Более того, тогда была высокая культура у руководителей партии и государства. Если Брежнева или Косыгина не было на месте, то я просил передать, что звонил Табеев. На даче у меня был ВЧ-аппарат, и вечером обязательно раздавался звонок: «Вы звонили?» – «Да, Леонид Ильич». – «А что у вас случилось?» Ни один звонок без внимания не оставляли. Это сейчас рядовой чиновник может трубку не поднять, когда ему звонишь.

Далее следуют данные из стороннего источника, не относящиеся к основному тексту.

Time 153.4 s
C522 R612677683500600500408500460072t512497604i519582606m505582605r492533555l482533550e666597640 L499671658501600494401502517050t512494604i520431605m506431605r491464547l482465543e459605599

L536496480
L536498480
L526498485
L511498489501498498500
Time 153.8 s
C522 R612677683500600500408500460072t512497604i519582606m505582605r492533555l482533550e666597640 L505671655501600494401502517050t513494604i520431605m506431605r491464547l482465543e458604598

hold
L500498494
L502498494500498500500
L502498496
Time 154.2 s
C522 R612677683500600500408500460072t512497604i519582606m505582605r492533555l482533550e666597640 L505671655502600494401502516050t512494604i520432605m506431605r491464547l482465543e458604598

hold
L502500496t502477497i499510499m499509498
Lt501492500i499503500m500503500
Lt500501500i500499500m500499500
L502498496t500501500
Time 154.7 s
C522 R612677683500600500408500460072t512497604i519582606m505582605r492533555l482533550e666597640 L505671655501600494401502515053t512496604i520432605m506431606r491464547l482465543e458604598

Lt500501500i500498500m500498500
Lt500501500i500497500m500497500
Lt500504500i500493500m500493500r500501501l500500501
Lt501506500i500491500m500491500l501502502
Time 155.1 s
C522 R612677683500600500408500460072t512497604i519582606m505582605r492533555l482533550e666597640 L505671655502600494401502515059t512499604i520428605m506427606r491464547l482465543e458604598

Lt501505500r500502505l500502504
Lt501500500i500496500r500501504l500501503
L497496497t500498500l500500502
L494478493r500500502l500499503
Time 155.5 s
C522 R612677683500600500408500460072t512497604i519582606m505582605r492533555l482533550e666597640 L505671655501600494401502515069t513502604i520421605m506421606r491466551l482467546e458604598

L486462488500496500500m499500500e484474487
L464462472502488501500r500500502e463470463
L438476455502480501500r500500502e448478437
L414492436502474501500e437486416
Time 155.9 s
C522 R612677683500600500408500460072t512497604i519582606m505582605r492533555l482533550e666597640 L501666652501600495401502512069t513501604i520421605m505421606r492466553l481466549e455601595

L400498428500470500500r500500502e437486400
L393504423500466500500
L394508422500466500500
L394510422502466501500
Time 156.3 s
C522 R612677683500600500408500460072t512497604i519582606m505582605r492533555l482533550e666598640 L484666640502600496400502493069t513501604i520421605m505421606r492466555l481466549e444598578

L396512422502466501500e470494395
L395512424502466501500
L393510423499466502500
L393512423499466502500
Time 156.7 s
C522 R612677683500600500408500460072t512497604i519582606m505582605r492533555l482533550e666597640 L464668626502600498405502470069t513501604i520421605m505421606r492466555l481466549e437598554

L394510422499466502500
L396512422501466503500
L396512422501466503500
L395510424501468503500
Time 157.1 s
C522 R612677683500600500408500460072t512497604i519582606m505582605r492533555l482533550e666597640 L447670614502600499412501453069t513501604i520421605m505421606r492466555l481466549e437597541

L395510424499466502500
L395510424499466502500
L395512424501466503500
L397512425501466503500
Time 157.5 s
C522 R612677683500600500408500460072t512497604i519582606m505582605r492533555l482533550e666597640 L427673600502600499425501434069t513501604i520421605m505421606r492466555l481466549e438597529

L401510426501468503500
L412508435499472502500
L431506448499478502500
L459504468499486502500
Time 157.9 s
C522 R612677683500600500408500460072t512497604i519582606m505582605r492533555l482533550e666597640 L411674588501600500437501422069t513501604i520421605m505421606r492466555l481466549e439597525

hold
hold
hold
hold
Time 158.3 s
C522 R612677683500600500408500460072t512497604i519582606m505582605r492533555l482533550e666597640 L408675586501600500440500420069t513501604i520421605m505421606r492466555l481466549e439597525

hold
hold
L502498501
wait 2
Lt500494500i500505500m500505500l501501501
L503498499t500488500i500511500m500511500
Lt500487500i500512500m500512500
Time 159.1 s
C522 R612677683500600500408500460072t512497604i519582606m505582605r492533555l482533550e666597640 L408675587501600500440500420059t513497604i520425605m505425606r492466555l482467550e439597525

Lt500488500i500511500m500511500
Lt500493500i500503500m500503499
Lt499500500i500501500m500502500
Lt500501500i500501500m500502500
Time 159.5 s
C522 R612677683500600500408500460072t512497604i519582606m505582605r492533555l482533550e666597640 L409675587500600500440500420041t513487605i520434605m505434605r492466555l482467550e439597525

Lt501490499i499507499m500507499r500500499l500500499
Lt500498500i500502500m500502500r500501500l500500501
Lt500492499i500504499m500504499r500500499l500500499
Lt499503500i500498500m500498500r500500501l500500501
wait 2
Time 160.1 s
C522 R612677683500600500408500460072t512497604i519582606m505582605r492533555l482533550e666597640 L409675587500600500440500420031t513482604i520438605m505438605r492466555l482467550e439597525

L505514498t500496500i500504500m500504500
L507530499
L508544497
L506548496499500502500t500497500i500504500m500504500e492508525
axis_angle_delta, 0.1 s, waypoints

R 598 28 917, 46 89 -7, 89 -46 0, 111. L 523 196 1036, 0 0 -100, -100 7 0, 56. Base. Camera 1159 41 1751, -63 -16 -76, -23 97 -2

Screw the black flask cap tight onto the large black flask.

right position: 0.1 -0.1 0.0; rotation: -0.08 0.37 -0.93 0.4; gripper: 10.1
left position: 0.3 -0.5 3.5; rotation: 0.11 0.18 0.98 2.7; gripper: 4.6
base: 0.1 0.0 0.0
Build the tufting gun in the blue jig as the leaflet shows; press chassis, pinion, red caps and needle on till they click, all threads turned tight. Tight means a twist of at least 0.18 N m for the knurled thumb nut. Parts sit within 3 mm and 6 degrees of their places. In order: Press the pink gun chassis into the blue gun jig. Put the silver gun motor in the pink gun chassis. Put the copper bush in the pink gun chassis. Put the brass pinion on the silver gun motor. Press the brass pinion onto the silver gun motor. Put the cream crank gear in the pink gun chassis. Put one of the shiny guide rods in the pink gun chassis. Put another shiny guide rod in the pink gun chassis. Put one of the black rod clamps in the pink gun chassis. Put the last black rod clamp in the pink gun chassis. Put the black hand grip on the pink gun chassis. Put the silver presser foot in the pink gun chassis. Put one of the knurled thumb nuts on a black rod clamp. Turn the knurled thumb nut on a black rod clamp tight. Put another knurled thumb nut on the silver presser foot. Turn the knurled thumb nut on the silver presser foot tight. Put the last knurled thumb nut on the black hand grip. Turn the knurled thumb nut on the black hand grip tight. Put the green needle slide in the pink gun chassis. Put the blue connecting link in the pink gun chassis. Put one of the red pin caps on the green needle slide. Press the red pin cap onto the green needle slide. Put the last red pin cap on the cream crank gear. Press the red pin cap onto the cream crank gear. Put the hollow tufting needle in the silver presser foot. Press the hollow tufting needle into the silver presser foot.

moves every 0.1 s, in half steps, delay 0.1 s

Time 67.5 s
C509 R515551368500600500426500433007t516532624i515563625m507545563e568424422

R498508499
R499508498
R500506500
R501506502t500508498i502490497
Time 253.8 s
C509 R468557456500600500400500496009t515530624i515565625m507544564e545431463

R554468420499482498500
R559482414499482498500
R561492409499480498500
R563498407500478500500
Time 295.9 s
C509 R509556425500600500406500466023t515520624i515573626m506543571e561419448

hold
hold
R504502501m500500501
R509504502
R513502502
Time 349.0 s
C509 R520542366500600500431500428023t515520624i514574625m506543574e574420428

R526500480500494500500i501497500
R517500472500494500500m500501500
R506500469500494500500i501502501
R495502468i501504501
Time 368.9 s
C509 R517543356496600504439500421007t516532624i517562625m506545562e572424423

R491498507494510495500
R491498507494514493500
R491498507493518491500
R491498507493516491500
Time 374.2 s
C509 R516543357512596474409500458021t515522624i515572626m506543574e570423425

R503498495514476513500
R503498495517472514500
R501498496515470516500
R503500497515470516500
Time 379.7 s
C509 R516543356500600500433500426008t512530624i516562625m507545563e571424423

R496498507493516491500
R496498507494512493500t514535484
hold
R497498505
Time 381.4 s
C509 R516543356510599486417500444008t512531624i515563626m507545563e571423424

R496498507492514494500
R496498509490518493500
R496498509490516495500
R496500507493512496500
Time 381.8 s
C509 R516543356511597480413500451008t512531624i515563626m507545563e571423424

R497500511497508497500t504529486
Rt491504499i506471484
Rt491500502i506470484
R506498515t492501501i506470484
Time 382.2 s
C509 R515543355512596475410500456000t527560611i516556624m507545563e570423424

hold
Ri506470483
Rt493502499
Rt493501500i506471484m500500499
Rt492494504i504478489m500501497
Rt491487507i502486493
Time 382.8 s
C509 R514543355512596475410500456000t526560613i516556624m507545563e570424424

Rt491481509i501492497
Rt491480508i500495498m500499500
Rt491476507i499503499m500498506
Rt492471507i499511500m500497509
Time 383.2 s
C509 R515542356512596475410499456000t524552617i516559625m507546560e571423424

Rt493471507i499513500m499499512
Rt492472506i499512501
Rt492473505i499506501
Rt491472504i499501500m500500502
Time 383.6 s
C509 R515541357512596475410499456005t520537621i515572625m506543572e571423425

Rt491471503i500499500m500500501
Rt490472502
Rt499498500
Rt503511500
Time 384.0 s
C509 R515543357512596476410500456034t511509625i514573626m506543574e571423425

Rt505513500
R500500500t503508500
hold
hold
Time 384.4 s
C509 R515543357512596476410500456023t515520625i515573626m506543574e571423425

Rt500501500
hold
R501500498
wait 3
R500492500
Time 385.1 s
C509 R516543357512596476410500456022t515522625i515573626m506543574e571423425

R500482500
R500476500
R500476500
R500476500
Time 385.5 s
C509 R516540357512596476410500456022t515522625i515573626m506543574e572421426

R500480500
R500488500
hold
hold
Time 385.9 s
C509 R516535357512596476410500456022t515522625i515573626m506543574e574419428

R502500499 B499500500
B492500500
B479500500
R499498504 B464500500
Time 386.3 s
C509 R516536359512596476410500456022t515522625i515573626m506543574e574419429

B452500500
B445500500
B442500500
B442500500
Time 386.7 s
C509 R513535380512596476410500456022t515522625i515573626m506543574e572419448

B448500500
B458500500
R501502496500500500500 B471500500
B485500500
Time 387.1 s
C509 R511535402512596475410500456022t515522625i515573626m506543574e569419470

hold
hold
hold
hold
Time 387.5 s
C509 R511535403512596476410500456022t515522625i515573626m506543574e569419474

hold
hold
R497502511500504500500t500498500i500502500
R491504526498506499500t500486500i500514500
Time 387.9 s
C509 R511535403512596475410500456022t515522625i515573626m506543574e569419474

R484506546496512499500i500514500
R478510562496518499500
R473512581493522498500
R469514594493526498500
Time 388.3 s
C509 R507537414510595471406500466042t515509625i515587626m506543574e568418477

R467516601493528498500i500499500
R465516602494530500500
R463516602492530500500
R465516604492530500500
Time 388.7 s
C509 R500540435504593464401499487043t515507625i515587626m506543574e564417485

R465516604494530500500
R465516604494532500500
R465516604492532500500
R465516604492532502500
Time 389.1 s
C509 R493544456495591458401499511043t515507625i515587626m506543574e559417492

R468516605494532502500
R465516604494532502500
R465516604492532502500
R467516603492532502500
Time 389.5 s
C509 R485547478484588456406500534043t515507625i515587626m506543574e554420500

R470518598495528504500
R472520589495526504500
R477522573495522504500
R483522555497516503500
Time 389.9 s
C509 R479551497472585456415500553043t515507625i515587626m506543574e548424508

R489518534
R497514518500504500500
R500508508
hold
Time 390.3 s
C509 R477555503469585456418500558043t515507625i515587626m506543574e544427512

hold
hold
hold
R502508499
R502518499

– Фикрят Ахмеджанович, я уже столько времени за вами наблюдаю, и разрешите сказать, что меня поражает. Вам уже за семьдесят, а у вас такие живые глаза, что сразу чувствуется ваш интерес к жизни. В вашем возрасте люди обычно бывают равнодушнее к ней, к происходящему вокруг, а вы… Извините, это не комплимент, а наблюдение.

– Душой я молод. Это от породы зависит. Такова генетика, таков устой жизни. Я ведь не ренегат. Я не предал ни Советское государство, ни партию, хотя критически отношусь к ним. У нас ведь обычно о прошлом только рассуждают, а я знаю, как делать будущее.

Иному стукнет шестьдесят, а он уже как настоящий старик. А я смотрю на жизнь по-государственному, с перспективой. Мы слишком долго задерживаемся на оценках прошлого, а нужно думать о будущем. Уроки прошлого нужны для конструкций будущего.

Вот сейчас говорят: «партия была монстром» и прочее. Конечно, много глупостей понаделали. Но в жизни никогда ничего круглого не бывает. Всегда есть недостатки. Мир не любит совершенства.